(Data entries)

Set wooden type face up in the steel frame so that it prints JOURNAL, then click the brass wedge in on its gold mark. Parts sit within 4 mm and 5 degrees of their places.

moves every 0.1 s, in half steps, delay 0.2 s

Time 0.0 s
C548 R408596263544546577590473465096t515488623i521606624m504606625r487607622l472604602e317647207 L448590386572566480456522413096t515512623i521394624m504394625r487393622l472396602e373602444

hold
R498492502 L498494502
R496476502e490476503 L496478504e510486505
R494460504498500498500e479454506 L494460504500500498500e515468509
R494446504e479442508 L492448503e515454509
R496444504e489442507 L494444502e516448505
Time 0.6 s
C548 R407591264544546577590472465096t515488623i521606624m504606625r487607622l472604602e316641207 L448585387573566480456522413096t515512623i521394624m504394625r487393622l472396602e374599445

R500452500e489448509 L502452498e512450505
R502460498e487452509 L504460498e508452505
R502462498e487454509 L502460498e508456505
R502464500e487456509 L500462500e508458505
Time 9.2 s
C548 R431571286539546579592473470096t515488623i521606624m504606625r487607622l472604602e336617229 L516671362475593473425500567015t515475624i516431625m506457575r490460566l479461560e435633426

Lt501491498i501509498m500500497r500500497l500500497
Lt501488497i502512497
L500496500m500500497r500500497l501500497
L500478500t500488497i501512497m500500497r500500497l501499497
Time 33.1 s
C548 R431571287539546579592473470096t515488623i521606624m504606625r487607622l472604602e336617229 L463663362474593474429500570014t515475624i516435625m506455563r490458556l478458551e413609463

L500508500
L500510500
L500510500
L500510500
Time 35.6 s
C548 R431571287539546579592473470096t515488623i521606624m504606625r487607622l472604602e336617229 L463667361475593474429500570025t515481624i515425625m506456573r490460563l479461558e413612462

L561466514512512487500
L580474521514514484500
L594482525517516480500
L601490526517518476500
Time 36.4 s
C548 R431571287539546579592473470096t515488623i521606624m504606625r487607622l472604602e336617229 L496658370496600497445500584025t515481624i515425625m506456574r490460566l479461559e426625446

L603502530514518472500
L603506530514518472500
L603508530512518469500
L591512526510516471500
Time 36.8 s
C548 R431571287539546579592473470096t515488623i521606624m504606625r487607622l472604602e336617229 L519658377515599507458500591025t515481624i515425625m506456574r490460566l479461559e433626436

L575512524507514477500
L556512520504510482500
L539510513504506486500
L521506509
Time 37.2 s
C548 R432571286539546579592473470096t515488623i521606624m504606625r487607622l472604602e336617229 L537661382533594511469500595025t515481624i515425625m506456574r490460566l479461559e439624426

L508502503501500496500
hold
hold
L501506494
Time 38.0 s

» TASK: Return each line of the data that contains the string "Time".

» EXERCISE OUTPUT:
Time 0.0 s
Time 0.6 s
Time 9.2 s
Time 33.1 s
Time 35.6 s
Time 36.4 s
Time 36.8 s
Time 37.2 s
Time 38.0 s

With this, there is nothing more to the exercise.